I kinda got lost in there but I think you do need to go close to full scale even if you only want 16 bits. When going from 24>16 it's the least significant bits that get dropped. So if you're down 12 dB, you're at 22 bits on a 24 bit scale, or 14 bits on a 16 bit scale. Maybe dithering can push you up a bit, but I don't think you can say hey, we've got 22 bits so there should be at least 16 available. With 16 bit on this box, you're using bits 9 thru 24 and throwing away the first 8 (ignoring dither for the moment).
Ok, I guess we're even, 'cause I'm totally lost in what you're saying.
I think you've got a fundemental misunderstanding of what dithering does (or perhaps me, but we're definitely not in agreement). It is my understanding that when you say "I don't think you can say hey, we've got 22 bits so there should be at least 16 available" that you're mistaken.

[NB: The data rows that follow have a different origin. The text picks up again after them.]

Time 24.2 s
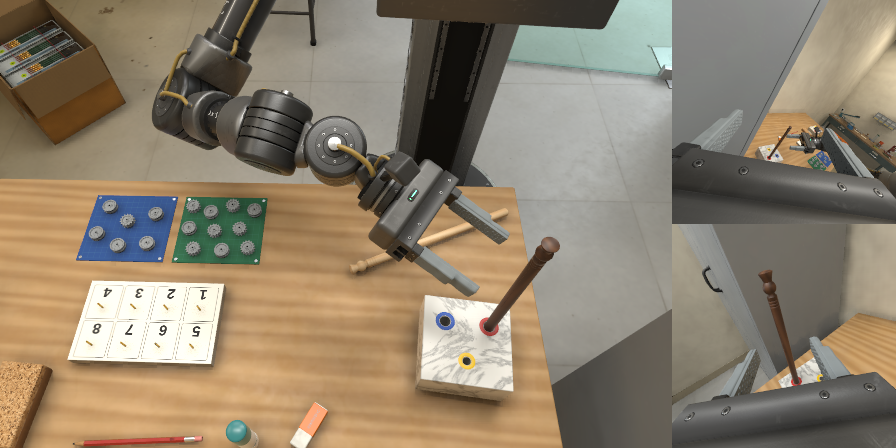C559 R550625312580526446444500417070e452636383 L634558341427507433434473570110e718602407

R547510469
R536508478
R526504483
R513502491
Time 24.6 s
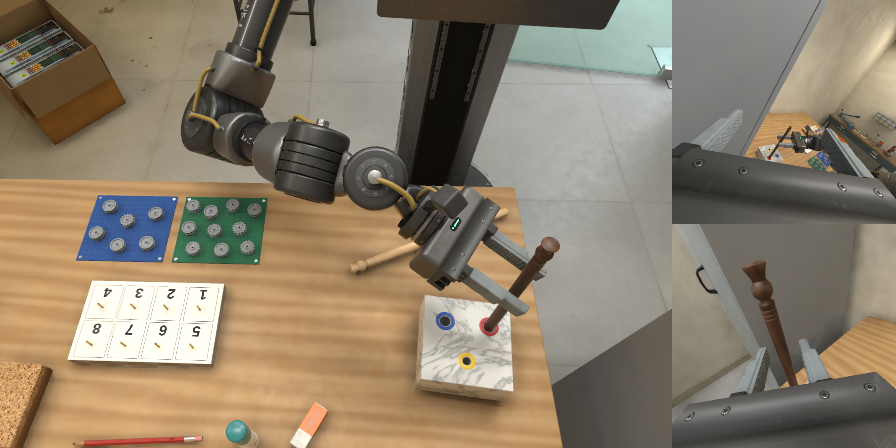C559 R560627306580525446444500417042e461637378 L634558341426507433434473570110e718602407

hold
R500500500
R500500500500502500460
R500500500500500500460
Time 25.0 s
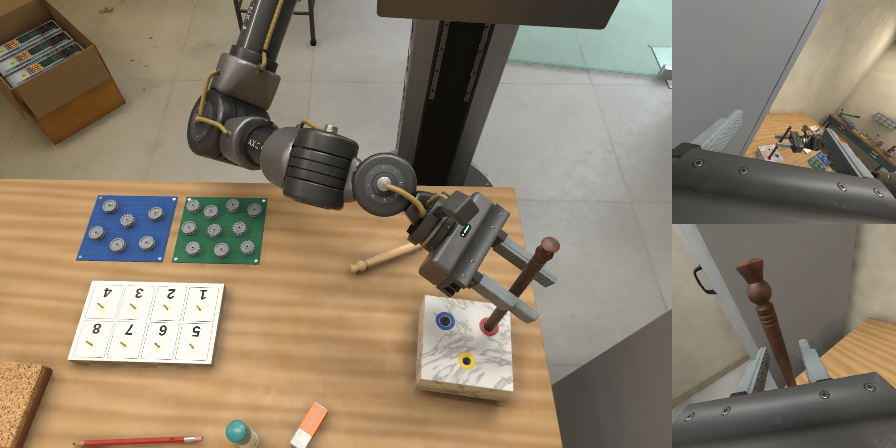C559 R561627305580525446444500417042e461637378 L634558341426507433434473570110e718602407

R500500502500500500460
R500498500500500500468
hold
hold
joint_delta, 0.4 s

My understanding of dithering is that is exactly what happens. So you're right that if you're 12db down, you've only got 22 bits on a 24bit scale or 14 bits on a 16 bit scale. But you'll have 16 bits on 16 bit scale that has been arrived at through dithering from 24 bits (or 22 bits in this case). So, yes, the exact purpose of the dither scheme is to maintain 16 bits of true significant bits when the original signal is 24 bits (or 22 bits if we don't record hot enough to get 24 significant bits). Even if you only have 18bits of info, you should be able to dither down to get 16 bits of true significant data.

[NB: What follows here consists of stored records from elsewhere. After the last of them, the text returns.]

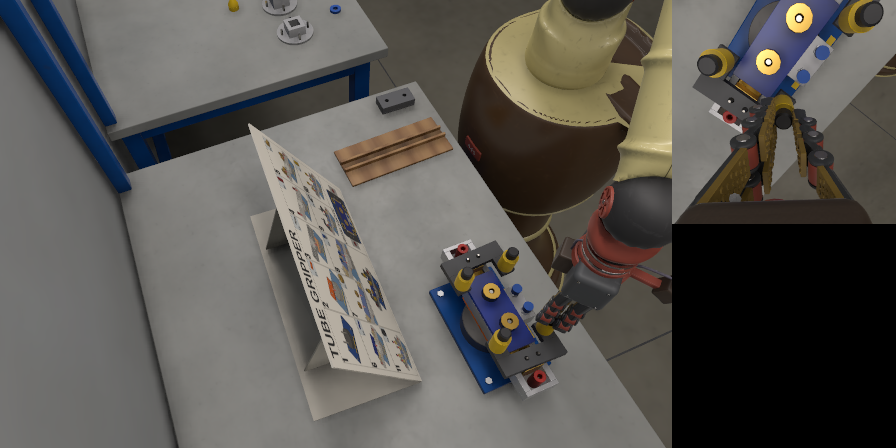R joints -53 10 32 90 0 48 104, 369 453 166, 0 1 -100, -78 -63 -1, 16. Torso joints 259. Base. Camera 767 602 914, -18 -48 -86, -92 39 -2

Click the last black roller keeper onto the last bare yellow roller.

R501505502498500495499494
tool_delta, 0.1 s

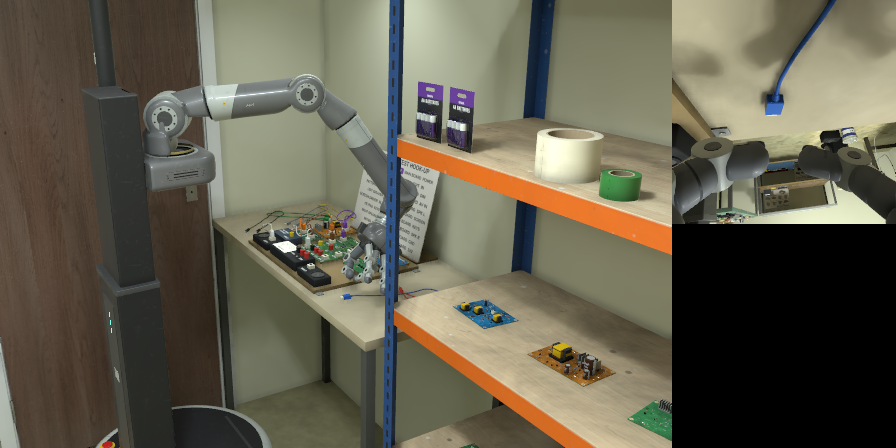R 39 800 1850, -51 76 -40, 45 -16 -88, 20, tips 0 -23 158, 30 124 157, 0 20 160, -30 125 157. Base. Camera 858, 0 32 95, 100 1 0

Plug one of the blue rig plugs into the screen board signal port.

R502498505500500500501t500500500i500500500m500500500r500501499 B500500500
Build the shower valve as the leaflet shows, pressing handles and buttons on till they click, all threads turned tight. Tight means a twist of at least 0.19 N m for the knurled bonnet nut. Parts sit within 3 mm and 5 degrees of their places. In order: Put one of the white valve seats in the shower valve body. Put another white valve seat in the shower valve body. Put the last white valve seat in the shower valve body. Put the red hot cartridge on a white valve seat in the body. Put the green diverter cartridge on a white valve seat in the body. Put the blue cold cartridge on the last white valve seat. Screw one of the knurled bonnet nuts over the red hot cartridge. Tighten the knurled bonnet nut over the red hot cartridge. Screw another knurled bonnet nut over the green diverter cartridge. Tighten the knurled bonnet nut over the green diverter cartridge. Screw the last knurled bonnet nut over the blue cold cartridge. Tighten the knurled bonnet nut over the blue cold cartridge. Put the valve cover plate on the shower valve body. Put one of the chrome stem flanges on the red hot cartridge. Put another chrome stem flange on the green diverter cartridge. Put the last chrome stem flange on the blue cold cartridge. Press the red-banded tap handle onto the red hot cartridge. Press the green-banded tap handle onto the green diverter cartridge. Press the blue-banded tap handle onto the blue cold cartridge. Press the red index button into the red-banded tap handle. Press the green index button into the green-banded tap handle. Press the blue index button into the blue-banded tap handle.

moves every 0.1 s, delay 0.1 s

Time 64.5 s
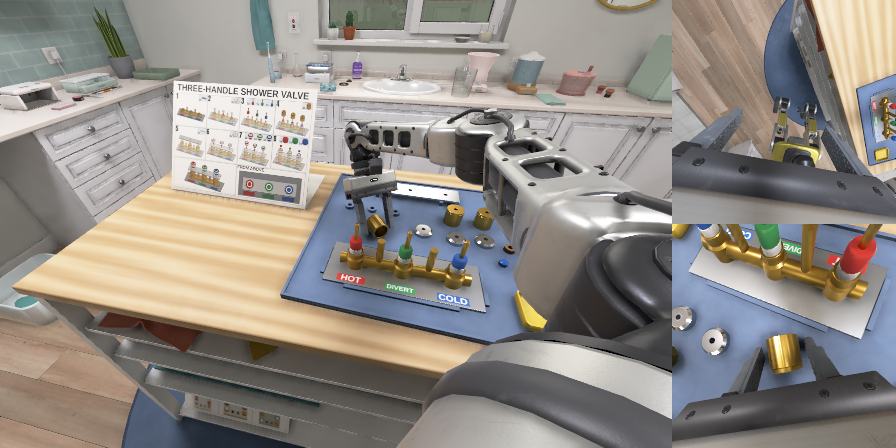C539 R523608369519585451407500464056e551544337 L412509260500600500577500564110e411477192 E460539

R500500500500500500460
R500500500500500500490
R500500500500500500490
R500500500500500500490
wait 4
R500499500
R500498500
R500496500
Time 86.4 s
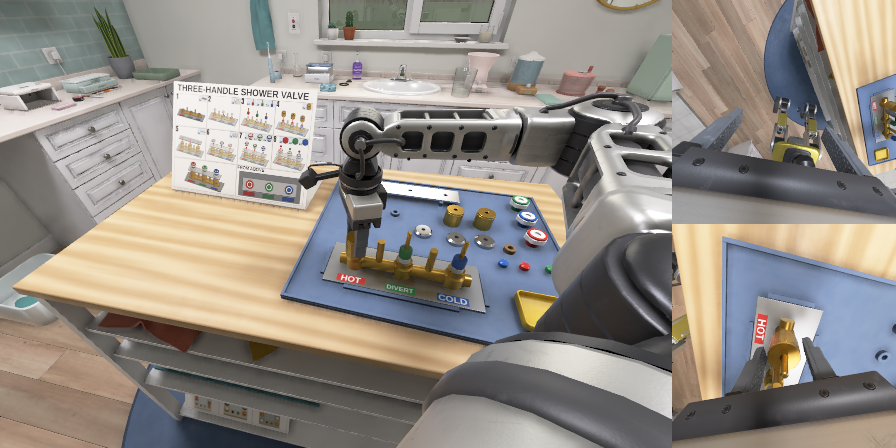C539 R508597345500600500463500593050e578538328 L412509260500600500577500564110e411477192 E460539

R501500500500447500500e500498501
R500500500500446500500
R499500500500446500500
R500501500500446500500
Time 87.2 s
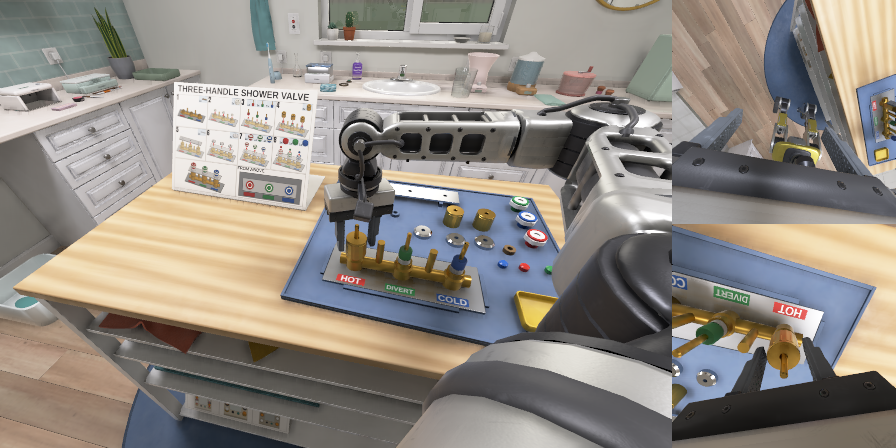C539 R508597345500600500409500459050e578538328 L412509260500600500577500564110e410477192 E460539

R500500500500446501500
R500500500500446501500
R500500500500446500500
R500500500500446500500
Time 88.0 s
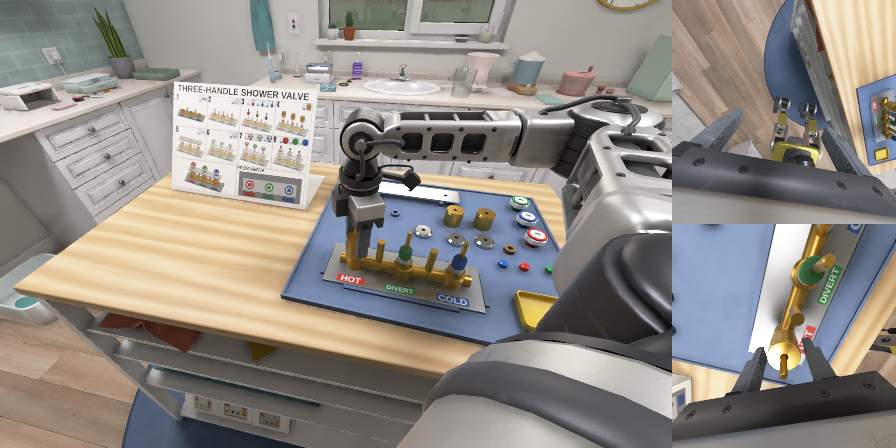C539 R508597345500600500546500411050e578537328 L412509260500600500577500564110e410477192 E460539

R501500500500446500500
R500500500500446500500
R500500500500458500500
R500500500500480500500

The purpose of dither is essentially to add noise. I'm going from a somewhat foggy memory here, but it is something like this. If you have 24 bits of info, the least significant 24th bit will vary between being a digital 1 or a 0. Same thing with the 16th bit of a 16 bit word. But the 16th significant bit of this 24 bit word will be set at either a 1 or a 0. Simply lopping off 8 bits from the 24 bit word to get a 16 bit word will then leave this 16th bit at a given state of either ending in a 1 or in a 0. This makes for a harsh sound and poor representation of the analog signal, since the least significant bit should vary between a 1 and a 0 and not be stuck at either one or the other. The purpose of dither is to add just the right amount of noise to the signal so that this 16th bit (least significant bit) varies between 1 and 0 (and not to add so much noise that you affect the 14th or 15th bits). Anything random will work, including just having enough noise in your electronic signal path of your recorder so that the 16th bit is random. But the idea is to create a dither scheme that uses the information present in the (say 8 ) least significant bits that you're tossing aside to correctly add noise to the 16th bit of the now dithered word so that it will vary between 0 and 1.

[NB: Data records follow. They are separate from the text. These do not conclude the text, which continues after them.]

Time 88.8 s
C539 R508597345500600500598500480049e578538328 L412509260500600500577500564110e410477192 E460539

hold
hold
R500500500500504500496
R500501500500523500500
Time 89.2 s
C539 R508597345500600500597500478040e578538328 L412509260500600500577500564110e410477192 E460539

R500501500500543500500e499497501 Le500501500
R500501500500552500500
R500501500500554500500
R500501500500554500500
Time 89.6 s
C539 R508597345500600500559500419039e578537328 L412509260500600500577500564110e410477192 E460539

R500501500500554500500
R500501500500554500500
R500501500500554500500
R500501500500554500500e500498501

It all depends on the exact specifics of the dither algorithm that is used, but done well, a good dither algorithm should be able to make good 16 bit signal (with 16 bits of significant info) from an 18 bit word (the Apogee AD500e did this), or a 22 bit word, or a 24 bit word. So yes, it is my understanding that the dithering scheme does exactly what you think it doesn't do -- that is is builds a 16 bit word out of the significant data from a 24-bit word, even if that 24-bit word only has 22 bits of significant data. It would depend on the specifics of the ANSR dither scheme, but it would be a pretty poor dither scheme if it didn't function to get 16 bits of signicant data out of 22 significant bits.
Edit: stupid emoticons: the number 8 followed by a ) should not always =